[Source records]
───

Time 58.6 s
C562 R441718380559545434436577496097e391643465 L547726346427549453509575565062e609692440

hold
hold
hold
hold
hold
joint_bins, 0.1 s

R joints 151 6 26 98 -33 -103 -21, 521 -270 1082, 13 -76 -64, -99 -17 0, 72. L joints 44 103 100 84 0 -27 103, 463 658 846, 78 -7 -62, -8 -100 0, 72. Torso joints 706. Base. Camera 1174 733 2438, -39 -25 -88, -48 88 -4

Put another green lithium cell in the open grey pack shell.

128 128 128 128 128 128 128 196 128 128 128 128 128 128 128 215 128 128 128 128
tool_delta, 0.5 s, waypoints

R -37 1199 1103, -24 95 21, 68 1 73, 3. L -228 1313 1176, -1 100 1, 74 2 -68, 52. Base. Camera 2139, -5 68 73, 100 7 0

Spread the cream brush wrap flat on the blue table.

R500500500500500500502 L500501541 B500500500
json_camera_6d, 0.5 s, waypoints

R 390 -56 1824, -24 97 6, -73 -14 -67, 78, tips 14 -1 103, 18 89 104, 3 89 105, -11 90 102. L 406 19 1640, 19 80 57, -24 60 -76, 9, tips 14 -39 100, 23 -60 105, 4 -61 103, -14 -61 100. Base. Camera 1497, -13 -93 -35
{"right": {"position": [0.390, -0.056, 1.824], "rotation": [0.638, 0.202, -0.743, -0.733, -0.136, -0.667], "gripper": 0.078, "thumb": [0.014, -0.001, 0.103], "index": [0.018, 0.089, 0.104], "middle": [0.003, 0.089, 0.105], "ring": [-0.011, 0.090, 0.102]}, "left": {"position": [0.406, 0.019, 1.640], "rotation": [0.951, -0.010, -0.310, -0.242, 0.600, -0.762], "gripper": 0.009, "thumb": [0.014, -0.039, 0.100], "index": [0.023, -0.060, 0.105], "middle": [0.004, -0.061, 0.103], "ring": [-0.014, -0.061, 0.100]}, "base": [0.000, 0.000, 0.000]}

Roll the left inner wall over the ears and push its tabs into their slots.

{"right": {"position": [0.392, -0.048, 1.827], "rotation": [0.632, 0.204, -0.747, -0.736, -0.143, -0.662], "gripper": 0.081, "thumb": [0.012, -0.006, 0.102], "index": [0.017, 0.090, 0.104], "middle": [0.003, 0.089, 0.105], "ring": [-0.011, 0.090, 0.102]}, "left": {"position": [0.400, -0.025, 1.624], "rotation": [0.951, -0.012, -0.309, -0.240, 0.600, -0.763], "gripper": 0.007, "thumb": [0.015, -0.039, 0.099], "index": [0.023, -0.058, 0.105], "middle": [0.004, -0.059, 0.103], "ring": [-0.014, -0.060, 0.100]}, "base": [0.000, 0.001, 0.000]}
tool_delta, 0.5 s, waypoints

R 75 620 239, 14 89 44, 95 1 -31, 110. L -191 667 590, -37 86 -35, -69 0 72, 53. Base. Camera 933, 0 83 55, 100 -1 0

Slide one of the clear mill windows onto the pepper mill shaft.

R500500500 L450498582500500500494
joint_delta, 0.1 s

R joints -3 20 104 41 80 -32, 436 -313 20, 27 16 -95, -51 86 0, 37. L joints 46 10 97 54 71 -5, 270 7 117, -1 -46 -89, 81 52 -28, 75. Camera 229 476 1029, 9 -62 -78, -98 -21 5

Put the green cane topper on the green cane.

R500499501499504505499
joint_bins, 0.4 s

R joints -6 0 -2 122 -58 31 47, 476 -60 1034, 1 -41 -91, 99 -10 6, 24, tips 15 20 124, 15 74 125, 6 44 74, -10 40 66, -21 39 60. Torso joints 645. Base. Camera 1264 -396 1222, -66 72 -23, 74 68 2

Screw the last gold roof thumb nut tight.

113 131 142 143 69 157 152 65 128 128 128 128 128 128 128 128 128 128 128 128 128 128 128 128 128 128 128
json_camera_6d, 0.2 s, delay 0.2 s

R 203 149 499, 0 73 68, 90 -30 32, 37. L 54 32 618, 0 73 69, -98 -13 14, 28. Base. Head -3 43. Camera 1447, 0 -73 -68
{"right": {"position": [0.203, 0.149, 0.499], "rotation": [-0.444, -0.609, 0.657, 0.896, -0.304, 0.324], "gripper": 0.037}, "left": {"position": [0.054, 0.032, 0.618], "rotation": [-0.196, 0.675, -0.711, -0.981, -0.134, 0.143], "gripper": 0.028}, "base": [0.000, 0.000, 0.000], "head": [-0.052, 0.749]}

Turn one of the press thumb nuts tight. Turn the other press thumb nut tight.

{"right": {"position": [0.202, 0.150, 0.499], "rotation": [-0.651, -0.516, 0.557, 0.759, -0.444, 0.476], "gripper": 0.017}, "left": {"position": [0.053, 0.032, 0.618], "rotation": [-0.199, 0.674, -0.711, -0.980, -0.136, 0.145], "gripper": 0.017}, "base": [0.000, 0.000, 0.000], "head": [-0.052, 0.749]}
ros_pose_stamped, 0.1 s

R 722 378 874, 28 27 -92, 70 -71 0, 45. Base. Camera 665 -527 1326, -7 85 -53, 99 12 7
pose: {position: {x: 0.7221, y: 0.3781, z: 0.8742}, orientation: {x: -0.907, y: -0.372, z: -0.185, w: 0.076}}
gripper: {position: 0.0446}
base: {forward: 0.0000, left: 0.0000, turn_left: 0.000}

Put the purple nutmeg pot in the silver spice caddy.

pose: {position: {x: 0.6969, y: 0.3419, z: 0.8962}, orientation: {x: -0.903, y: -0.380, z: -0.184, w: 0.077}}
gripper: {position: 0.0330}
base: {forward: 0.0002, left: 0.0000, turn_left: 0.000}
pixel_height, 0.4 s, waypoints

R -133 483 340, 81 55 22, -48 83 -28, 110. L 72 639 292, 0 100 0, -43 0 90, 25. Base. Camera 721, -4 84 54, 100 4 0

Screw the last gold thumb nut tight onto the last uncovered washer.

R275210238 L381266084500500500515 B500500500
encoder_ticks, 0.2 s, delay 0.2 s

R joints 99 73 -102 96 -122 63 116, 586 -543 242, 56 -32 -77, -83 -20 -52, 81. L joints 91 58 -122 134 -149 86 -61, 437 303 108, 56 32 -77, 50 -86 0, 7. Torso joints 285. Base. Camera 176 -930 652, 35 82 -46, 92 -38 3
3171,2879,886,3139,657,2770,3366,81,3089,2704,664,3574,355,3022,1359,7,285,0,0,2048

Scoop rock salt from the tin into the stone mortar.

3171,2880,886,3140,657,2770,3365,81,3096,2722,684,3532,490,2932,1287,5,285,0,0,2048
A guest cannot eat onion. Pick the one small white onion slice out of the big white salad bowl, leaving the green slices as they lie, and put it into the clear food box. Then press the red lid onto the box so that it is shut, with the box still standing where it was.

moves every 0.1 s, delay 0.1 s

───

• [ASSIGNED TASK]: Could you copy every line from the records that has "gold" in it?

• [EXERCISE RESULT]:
Screw the last gold roof thumb nut tight.
Screw the last gold thumb nut tight onto the last uncovered washer.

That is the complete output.